Because `maskedhaz` and `maskedcauses` both implement the `series_md` protocol and both return `fisher_mle` objects, the hypothesis-testing code is literally *identical* across them. We can verify by fitting the same data with `maskedcauses`' closed-form exponential-series likelihood and running the same LRT.
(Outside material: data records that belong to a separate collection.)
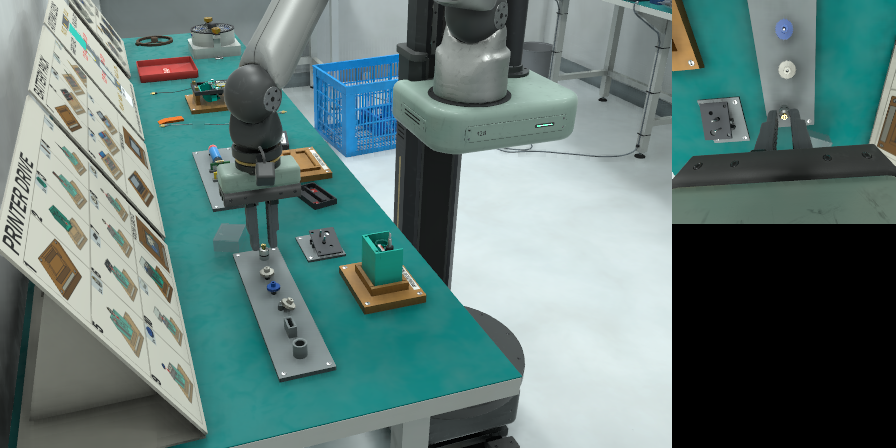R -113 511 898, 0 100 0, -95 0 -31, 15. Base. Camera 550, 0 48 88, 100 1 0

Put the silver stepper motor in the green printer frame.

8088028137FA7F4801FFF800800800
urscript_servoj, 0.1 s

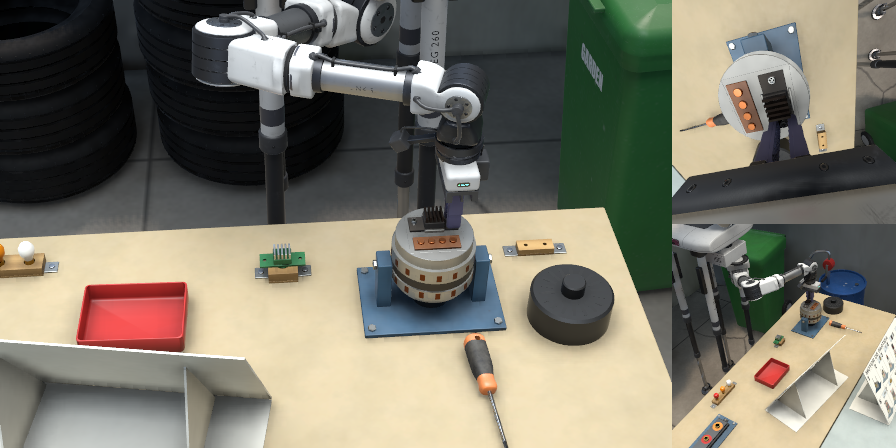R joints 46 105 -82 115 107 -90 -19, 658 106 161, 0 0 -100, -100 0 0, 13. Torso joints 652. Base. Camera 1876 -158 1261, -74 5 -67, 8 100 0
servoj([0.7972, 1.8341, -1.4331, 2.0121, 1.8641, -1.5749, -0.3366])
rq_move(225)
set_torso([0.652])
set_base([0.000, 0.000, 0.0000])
```{r cross-check, eval = requireNamespace("maskedcauses", quietly = TRUE)}
library(maskedcauses)

fit_null_mc <- suppressWarnings(
  likelihood.model::fit(exp_series_md_c1_c2_c3())(df, par = c(0.1, 0.1))
)

# LRT using maskedcauses null fit + maskedhaz alt fit, across two packages
lrt_cross <- lrt(logLik(fit_null_mc), logLik(fit_alt))
c(
  lrt_same_package = pval(lrt_result),
  lrt_cross_package = pval(lrt_cross)
)
```

The p-values agree. The test statistic, dof, and conclusion are the same because both packages compute the same likelihood (just via different numerical strategies). `hypothesize` doesn't know or care which package the logLik came from — it only needs the `logLik` generic with the `df` attribute. That's the protocol in action.

## Summary

We ran six distinct hypothesis-testing analyses on the same fitted model, each using a different test machinery:

| Question | Test | `hypothesize` function | Input from `maskedhaz` fit |
|----------|------|-----------------------|---------------------------|
| Is the simpler model enough? | LRT | `lrt()` | `logLik(fit_null)`, `logLik(fit_alt)` |
| Is each parameter different from the null value? | Wald | `wald_test()` | `coef(fit)`, `se(fit)` |
| Family-wise error control | Multiple testing | `adjust_pval()` | list of Wald tests |
| Is the composite null rejected? | Intersection-union, Fisher | `intersection_test()`, `fisher_combine()` | individual tests |
| Alt-model-free null rejection | Score | `score_test()` | `score()`, `hess_loglik()` from the alt model at the null point |
| Confidence interval as rejection set | Test inversion | `invert_test()` | a test-fn parameterised by the null value |

None of this is `maskedhaz`-specific. Everything works through the `logLik` / `coef` / `vcov` / `se` / `score_val` / `observed_fim` generics that `algebraic.mle` and `likelihood.model` wired up long before `hypothesize` existed. The layered design lets each package do its one job well; capabilities compose transparently.